Microplastics are tiny bits of plastic, typically smaller than five millimeters across. A 2017 report from the International Union for Conservation of Nature concluded that 1.4 million tonnes of microplastic are dumped into the ocean per year—the equivalent of one plastic grocery bag for every person on the planet each week. The effects of all this pollution isn’t well understood, though these plastics are known to make their way into the food chain.

Pearce says he expected to find hundreds or even thousands of microplastics in each oyster or clam. In the end, he and his colleagues found an average of less than one piece of plastic per shellfish. There was no difference between farmed and wild sites, indicating that aquaculture nets and floats probably aren’t a big source of microplastics—at least at the studied sites.

“It makes me feel better, at least about eating our local shellfish,” says Sarah Dudas, an ecologist at the University of Victoria who worked on the study. But the research also showed the ubiquity of microplastics. “They’re absolutely everywhere. Even in areas that look pristine.”

The new results come on the heels of work by Leah Bendell, an ecotoxicologist at Simon Fraser University in Burnaby, British Columbia. This past May, she reported “alarmingly high” amounts of microplastics in the seafloor sediment in a prime oyster farming region near Denman Island, just off Vancouver Island, prompting calls for further investigation into the region’s shellfish.

The researchers collected a range of tiny microplastic fibers from the shellfish. Photos by Garth Covernton

One of Bendell’s graduate students, Cassandra Murphy, also found high rates of plastic pollution in the region. In her recently completed doctoral thesis investigating British Columbia’s shellfish at sites along Vancouver Island, from Quadra Island to the Puget Sound, Murphy found between six and 650 pieces of microplastic per gram of shellfish—the top end being higher than any previously reported levels. The DFO results work out to less than two particles per gram.

Dudas cannot account for the discrepancy, though it may be due to differences in technique. Murphy’s research, Dudas notes, reports much smaller plastic particles than her team was comfortable identifying using their approach. Bendell notes that the amount of plastic might vary a lot even within short distances; it may be that the specific sites she and Murphy looked at simply had more plastic than the ones investigated by DFO.

But the most striking thing about the DFO research was how little of the contaminant material turned out to be plastic. When the DFO team sent samples to the Vancouver Aquarium for close chemical analysis, only six of the 27 fibers suspected to be microplastics were plastic. The rest turned out to be fibers such as cotton or rayon. “It all just looks like laundry lint under the microscope,” says Dudas.

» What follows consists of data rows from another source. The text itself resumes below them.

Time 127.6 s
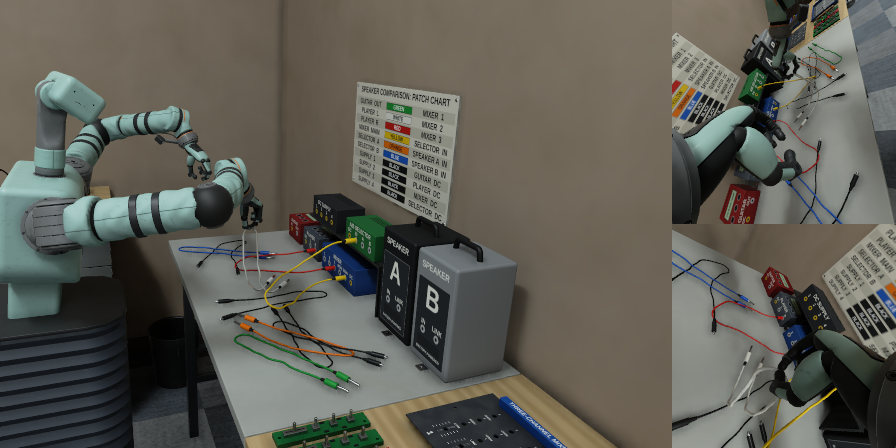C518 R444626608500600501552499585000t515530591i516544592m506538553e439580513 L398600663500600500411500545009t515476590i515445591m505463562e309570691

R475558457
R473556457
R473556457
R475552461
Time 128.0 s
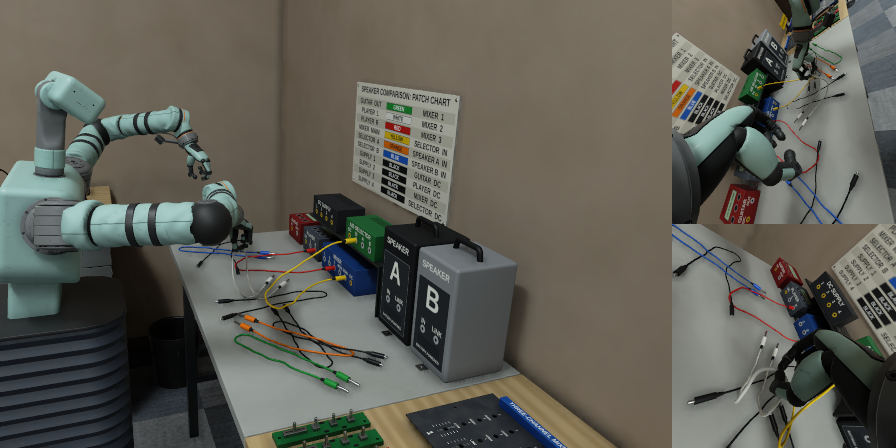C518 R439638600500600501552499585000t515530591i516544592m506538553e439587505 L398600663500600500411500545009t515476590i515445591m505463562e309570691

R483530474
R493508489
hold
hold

Pearce suspects other scientists may have mistaken nonplastic contaminants for plastic in their research. “Most certainly, people have been visually identifying things as microplastics that are probably not,” says Pearce.

There are other reasons scientists may be overestimating the extent of plastic pollution as well, he says. Some contaminants may be particles shed from researchers’ clothing. In 2015, for example, a study found that the synthetic particles supposedly found in German beer and honey were likely contaminants from the lab.

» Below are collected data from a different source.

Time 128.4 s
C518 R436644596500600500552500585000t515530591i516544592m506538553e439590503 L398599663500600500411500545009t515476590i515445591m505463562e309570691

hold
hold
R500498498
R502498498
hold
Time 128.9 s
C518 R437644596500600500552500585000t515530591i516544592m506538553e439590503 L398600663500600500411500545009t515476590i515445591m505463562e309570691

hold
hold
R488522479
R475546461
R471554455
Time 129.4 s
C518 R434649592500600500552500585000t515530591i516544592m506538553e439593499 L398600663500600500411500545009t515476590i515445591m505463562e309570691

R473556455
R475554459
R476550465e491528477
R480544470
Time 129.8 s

Bendell thinks more recent studies are likely more accurate. “People are getting much better at this,” she says. Murphy’s study, in particular, found a lot of plastic microbeads, which are much easier to properly identify than fibers.

Still, even natural fibers might cause problems. Cotton, for example, can carry pesticides, and at least one red dye is known to be carcinogenic. But materials such as plant cellulose—the foundation of rayon—should break down faster than nonbiodegradable plastics, which might make them less damaging.

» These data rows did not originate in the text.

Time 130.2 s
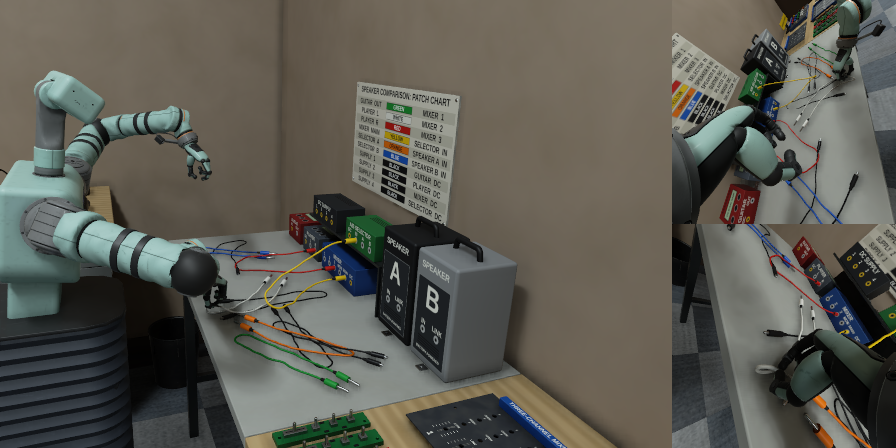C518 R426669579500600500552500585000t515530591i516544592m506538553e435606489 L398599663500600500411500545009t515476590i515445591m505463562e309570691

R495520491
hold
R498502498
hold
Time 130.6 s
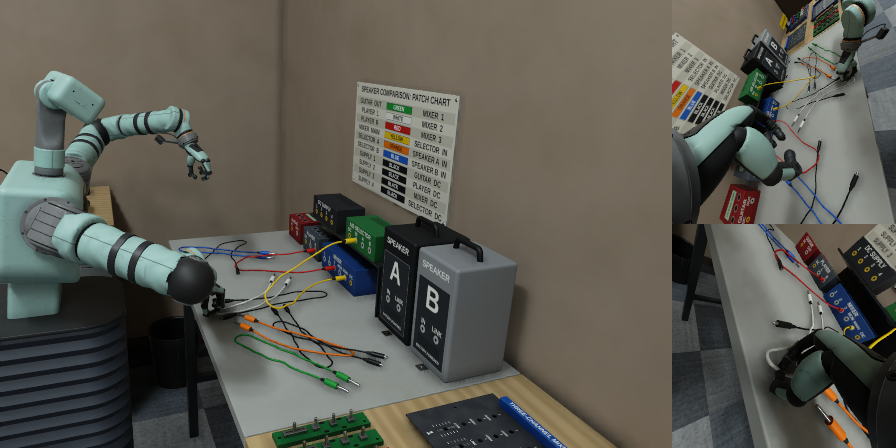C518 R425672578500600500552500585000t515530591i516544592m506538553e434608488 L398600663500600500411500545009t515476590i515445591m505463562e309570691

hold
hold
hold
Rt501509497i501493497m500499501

The DFO team did find genetic evidence that the shellfish seemed stressed by the contamination—plastic or otherwise—which may be having a long-term effect on their health.

All of the researchers agree that more work needs to be done to figure out how to best count the microplastics in our food and what they’re doing to the ecosystem and to consumers. “When you think about how much plastic we’re constantly exposed to …” says Dudas. “We know so little it’s actually quite terrifying.”